At Tumblr, Pallav asks:

“Every reader wants to read something different from a fiction author. How do you reach that place which intersects what you want to write and what the readers want to read?”

My very short, very incomplete answer: “You don’t.”

My slightly longer and still woefully incomplete answer: “You don’t, at least, not on purpose.”
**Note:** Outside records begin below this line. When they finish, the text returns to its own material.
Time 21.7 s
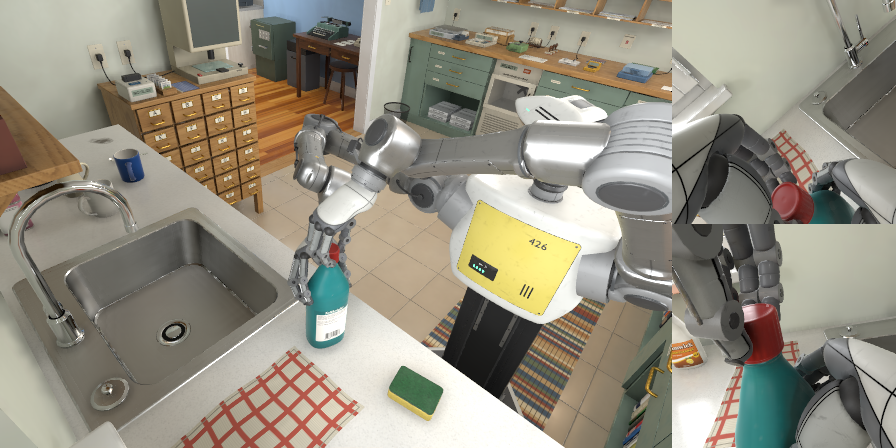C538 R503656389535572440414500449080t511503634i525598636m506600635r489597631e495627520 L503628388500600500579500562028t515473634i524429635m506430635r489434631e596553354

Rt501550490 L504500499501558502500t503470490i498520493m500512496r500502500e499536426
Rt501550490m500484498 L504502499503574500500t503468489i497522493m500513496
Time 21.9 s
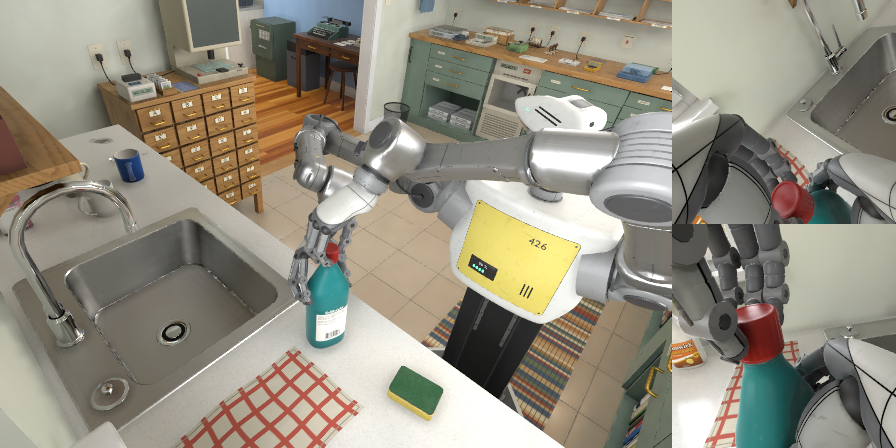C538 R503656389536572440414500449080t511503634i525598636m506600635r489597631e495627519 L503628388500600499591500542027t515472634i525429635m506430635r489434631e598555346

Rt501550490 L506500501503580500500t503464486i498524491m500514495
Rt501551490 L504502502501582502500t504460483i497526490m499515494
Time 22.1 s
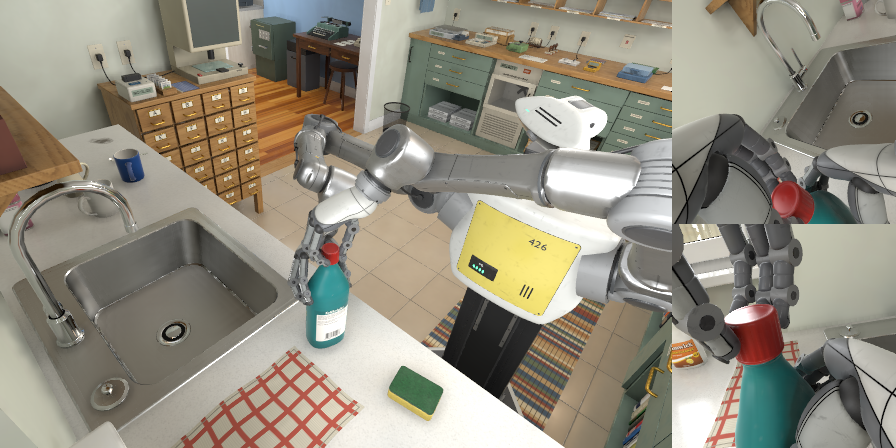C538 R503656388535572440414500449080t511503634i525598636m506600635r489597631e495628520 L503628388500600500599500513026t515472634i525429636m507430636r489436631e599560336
My much longer and probably incomprehensible answer: “Okay, fine, you can do this on purpose but really, you shouldn’t, because doing something like this on purpose means chasing trends and writing only to a market and becoming a brand and standing on a platform and cobbling together a product rather than a story and basically just, y’know, hammering a circle peg into a square hole — so don’t.”

Now, let me explain in greater — and less gibbery-babbly-rambly — detail.

It is time to choose as a writer whether or not you are going to fill a niche, or rather, emit a barbaric yawp and headbutt the wall to make your own motherfucking you-shaped niche.

Filling a niche means:

Examining the marketplace.

Seeing that hey, pterodactyl erotica is super-hot right now. Or, maybe being a bit savvier and saying, “By scouring the publishing trends and reading these here pigeon entrails, I can surmise in an act of libriomancy that the next big trend will be ‘Mennonite spy thrillers.'”

Then finally, writing to that market: “Now I will write the novel, THE BONNET GOES BOOM, followed by its sequel, THE GINGHAM DECEPTION. Starring Mennonite super-agent, Dorcas Brubaker!”

You have crafted a product for the marketplace.

There is, of course, nothing wrong with that.

It’s a fairly solid — if a little safe — business decision. You found a need. You wrote to that need. You created a brand for yourself and shouted that brand from atop your platform. Game over. Good job.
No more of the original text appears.